Malott visited a rheumatologist at Johns Hopkins University Hospital in 2007, who was the first to tell her she might have CFS and/or fibromyalgia, a syndrome also associated with fatigue and muscle pain.

"She told me Hopkins didn't have anyone who specialized in this and she couldn't help me," Malott said. "I did some research online and found a physician in Charlotte, N.C., Charles Lapp, who has devoted his practice to patients with CFS and fibromyalgia and is one of a very few doctors who has received money for clinical trials for a drug called ampligen, which has had mixed results."

Malott saw Lapp in July of 2009 and was told she had a classic case of CFS.

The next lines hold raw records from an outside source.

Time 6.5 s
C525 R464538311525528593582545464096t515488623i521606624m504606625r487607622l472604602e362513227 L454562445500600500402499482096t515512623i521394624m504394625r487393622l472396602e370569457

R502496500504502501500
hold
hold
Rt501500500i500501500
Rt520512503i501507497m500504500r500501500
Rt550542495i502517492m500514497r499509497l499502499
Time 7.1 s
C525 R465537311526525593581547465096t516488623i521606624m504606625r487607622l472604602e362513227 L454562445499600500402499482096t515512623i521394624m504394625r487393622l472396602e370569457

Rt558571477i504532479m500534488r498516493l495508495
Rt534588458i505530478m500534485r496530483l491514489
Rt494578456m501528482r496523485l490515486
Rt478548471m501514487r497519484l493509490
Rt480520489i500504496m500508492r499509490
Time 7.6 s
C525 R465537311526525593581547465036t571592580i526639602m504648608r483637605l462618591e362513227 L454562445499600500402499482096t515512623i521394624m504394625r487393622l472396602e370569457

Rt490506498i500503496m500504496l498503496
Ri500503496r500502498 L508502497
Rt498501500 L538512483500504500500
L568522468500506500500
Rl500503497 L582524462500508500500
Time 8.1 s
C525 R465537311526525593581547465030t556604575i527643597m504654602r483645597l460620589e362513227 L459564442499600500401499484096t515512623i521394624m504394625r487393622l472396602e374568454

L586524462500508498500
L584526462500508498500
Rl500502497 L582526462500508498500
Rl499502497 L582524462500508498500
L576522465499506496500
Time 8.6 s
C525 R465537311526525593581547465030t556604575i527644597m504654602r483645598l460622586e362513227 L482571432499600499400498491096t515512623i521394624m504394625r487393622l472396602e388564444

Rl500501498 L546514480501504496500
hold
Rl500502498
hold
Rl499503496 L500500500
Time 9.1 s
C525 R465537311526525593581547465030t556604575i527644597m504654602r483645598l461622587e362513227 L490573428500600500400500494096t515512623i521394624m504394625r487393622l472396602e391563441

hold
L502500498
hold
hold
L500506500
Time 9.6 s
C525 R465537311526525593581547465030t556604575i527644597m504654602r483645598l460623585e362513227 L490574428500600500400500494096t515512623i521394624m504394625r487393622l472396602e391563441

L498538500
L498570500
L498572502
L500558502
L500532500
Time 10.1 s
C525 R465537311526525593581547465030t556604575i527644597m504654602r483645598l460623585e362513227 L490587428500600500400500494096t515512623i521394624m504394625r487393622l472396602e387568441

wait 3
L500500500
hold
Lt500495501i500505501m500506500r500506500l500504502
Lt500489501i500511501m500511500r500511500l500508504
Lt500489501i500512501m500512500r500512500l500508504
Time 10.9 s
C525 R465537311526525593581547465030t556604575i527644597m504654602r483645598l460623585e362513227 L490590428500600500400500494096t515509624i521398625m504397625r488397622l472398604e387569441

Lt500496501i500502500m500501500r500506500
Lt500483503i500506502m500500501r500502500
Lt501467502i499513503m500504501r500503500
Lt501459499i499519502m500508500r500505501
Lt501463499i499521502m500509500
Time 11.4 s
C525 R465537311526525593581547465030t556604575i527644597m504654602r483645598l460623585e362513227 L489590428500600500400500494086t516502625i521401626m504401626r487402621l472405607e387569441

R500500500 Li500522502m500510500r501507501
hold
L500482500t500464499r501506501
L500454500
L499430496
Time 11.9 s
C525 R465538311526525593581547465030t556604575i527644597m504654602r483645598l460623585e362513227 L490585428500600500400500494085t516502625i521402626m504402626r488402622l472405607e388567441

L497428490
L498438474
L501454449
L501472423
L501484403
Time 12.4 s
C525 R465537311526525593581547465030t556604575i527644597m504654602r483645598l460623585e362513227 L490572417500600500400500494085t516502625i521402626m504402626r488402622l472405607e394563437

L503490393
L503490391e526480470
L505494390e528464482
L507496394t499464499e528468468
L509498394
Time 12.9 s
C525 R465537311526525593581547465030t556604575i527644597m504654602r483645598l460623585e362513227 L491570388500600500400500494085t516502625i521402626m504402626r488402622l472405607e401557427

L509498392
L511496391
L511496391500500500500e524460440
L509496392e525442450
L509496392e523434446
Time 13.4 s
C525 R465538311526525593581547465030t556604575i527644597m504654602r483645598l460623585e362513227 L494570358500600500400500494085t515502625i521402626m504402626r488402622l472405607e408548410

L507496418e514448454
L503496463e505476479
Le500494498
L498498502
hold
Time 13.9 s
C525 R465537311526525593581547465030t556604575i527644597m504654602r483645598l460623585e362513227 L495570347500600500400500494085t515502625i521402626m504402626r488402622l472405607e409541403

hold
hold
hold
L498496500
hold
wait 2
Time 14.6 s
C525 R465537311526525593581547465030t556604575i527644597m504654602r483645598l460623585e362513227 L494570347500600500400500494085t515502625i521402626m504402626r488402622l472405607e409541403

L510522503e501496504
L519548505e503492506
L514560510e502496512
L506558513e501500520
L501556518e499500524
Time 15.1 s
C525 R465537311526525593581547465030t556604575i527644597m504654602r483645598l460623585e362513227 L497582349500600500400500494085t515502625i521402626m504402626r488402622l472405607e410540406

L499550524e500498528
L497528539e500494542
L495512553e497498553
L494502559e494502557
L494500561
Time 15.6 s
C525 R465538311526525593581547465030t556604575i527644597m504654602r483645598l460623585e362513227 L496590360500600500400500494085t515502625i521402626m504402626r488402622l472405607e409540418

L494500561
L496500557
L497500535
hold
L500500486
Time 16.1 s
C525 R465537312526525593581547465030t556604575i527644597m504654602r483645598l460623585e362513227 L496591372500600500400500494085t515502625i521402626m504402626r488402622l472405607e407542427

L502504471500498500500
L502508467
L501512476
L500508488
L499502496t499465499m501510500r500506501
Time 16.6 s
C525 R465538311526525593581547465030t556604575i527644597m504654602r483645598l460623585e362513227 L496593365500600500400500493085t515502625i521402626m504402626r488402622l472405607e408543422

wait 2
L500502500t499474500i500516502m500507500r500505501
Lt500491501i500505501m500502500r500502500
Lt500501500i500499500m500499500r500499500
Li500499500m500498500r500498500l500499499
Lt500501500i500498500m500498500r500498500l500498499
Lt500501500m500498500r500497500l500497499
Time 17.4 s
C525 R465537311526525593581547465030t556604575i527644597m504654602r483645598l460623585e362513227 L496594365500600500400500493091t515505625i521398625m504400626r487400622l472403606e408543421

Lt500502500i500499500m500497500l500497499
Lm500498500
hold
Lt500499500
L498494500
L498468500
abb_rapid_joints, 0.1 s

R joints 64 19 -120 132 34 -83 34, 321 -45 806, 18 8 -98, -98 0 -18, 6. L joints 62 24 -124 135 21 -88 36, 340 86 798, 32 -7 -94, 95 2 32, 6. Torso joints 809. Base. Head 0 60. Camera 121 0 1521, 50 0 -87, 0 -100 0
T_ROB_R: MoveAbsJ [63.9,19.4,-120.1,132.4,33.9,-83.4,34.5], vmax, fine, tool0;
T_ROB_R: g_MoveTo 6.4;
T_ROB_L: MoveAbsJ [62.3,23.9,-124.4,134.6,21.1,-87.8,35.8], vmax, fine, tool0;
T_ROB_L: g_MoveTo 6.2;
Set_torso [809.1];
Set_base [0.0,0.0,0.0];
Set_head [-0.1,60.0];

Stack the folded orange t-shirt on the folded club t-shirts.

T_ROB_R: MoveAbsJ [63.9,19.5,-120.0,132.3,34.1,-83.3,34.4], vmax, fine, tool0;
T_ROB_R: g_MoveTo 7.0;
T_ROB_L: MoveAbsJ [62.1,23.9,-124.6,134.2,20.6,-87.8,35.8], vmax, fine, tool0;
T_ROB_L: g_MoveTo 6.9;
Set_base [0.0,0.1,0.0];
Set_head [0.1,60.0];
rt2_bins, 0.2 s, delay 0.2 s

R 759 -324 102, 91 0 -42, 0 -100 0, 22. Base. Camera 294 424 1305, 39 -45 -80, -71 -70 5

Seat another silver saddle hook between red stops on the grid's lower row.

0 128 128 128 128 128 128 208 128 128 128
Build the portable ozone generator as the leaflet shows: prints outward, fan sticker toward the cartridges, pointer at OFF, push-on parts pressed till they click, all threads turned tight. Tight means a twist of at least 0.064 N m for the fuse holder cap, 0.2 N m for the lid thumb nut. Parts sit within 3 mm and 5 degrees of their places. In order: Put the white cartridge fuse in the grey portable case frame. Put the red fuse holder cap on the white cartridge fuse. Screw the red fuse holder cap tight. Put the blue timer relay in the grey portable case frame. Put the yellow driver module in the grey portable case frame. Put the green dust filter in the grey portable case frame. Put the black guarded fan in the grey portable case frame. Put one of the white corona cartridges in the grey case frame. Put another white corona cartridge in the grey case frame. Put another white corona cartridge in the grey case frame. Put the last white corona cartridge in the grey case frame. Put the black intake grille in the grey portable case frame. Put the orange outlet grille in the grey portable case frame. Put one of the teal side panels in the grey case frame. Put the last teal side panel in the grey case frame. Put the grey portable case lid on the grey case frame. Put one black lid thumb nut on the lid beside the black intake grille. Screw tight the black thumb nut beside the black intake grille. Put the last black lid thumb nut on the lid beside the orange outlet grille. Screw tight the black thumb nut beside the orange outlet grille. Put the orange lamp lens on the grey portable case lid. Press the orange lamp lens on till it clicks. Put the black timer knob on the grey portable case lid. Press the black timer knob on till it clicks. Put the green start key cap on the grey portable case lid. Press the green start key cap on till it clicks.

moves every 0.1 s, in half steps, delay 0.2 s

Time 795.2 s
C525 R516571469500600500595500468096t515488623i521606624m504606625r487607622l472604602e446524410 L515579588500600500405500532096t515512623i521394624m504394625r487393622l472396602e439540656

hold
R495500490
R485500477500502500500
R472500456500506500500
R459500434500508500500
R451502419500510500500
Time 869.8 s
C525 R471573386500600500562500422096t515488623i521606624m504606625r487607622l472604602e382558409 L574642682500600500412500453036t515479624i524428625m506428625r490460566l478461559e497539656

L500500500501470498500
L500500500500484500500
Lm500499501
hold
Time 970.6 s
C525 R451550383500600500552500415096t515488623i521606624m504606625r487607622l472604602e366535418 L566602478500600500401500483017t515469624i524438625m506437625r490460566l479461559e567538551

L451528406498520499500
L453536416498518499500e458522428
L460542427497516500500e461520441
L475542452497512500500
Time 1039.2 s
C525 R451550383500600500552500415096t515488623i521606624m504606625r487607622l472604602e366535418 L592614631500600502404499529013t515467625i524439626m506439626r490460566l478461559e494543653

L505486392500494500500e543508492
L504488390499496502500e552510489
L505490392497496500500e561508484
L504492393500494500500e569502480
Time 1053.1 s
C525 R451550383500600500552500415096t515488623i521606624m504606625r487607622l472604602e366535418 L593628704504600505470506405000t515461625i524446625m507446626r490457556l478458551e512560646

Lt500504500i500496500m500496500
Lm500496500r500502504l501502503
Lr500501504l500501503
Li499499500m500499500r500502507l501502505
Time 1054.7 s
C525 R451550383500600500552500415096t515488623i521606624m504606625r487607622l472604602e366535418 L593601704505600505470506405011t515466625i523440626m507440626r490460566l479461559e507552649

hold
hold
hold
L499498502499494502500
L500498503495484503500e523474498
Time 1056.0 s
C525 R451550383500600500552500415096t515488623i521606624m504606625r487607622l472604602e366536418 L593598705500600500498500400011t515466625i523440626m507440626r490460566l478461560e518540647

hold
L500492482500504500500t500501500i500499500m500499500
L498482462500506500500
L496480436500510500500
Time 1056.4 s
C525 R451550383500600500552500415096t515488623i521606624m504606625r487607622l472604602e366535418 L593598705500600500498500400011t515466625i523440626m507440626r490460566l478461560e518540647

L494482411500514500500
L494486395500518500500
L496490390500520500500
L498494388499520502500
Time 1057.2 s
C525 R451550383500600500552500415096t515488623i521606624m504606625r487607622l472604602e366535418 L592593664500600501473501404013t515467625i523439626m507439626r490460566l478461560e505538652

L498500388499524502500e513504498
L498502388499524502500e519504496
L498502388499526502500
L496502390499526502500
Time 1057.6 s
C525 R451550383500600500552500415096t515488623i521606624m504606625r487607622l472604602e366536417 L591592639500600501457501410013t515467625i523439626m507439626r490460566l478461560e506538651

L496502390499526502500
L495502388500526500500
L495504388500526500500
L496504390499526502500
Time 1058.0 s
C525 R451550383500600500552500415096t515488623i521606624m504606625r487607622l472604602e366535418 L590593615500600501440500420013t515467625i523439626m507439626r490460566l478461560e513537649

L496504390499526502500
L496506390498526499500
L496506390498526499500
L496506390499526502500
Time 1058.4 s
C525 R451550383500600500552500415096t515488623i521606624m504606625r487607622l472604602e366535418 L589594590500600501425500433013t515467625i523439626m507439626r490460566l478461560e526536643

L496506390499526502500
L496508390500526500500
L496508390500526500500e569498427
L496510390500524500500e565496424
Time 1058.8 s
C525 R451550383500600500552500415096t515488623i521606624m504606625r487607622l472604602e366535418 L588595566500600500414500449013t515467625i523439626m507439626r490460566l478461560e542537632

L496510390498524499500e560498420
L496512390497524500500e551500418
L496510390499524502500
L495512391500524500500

"I continue to work with Dr. Lapp," she noted. "We Skype two times a year, but I can email him anytime with questions and problems. He has agreed to stay on as my consulting physician and works in conjunction with my doctor, Gail Callaway."

Malott said the course of her illness has fluctuated.

In the early stages, she became so tired and weak that she was allowed to telework until her condition worsened in 2009 and she had to quit.

"I can't tell you how difficult that has been," she said. "I have a bachelor's degree in nursing and a master's degree in community health promotion. I got my education the old-fashioned way. I was a nurse's aide and put myself through LPN school. I then got my RN and was totally committed to my career."

She now manages her illness with a medication regime that treats symptoms.